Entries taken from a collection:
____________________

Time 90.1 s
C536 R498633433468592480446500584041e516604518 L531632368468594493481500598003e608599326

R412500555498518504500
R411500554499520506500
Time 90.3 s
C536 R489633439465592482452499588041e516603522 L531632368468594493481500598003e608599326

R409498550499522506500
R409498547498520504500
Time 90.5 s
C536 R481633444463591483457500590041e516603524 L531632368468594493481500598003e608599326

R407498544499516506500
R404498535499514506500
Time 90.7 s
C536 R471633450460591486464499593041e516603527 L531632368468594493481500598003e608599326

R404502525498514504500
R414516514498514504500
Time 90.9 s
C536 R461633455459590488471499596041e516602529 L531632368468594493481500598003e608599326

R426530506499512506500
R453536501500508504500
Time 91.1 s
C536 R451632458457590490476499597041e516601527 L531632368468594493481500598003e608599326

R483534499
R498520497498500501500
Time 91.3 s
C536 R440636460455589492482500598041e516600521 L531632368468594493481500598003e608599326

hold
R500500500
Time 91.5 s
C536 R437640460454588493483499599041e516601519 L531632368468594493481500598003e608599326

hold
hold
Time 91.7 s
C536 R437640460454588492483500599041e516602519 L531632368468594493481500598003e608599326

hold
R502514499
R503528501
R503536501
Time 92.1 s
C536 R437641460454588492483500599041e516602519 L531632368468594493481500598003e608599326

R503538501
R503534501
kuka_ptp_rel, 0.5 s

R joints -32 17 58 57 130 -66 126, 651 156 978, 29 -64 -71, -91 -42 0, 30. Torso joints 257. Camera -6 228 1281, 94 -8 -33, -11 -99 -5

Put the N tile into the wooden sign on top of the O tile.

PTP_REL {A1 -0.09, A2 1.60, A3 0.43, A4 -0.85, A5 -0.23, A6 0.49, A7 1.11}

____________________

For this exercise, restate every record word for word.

Time 90.1 s
C536 R498633433468592480446500584041e516604518 L531632368468594493481500598003e608599326

R412500555498518504500
R411500554499520506500
Time 90.3 s
C536 R489633439465592482452499588041e516603522 L531632368468594493481500598003e608599326

R409498550499522506500
R409498547498520504500
Time 90.5 s
C536 R481633444463591483457500590041e516603524 L531632368468594493481500598003e608599326

R407498544499516506500
R404498535499514506500
Time 90.7 s
C536 R471633450460591486464499593041e516603527 L531632368468594493481500598003e608599326

R404502525498514504500
R414516514498514504500
Time 90.9 s
C536 R461633455459590488471499596041e516602529 L531632368468594493481500598003e608599326

R426530506499512506500
R453536501500508504500
Time 91.1 s
C536 R451632458457590490476499597041e516601527 L531632368468594493481500598003e608599326

R483534499
R498520497498500501500
Time 91.3 s
C536 R440636460455589492482500598041e516600521 L531632368468594493481500598003e608599326

hold
R500500500
Time 91.5 s
C536 R437640460454588493483499599041e516601519 L531632368468594493481500598003e608599326

hold
hold
Time 91.7 s
C536 R437640460454588492483500599041e516602519 L531632368468594493481500598003e608599326

hold
R502514499
R503528501
R503536501
Time 92.1 s
C536 R437641460454588492483500599041e516602519 L531632368468594493481500598003e608599326

R503538501
R503534501
kuka_ptp_rel, 0.5 s

R joints -32 17 58 57 130 -66 126, 651 156 978, 29 -64 -71, -91 -42 0, 30. Torso joints 257. Camera -6 228 1281, 94 -8 -33, -11 -99 -5

Put the N tile into the wooden sign on top of the O tile.

PTP_REL {A1 -0.09, A2 1.60, A3 0.43, A4 -0.85, A5 -0.23, A6 0.49, A7 1.11}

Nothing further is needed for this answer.